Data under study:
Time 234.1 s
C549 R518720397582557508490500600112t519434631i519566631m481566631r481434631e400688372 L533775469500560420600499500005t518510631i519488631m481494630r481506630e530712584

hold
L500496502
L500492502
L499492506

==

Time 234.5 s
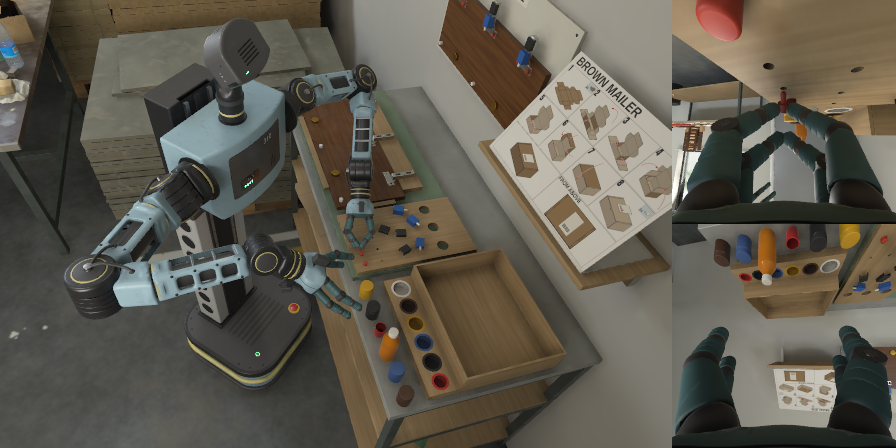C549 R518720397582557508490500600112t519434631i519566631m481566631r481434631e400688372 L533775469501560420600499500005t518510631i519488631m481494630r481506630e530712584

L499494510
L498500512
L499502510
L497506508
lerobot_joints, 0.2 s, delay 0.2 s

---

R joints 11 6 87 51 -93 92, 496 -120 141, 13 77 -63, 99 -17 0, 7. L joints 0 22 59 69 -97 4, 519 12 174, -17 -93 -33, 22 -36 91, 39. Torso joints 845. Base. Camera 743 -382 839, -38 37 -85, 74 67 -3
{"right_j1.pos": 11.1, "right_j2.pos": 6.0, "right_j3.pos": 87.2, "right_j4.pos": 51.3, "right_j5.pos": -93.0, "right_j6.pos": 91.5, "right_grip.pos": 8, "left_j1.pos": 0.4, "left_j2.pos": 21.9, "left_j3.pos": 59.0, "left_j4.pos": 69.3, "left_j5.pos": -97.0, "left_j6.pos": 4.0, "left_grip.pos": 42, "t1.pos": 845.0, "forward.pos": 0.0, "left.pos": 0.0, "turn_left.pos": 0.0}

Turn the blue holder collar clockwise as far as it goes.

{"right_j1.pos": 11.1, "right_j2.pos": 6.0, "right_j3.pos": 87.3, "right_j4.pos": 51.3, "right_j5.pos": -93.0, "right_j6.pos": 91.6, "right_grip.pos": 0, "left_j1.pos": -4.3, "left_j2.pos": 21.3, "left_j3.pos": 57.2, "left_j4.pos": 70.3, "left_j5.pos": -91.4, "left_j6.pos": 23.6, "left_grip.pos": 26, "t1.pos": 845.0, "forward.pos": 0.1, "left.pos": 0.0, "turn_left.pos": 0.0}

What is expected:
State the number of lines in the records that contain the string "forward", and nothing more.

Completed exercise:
2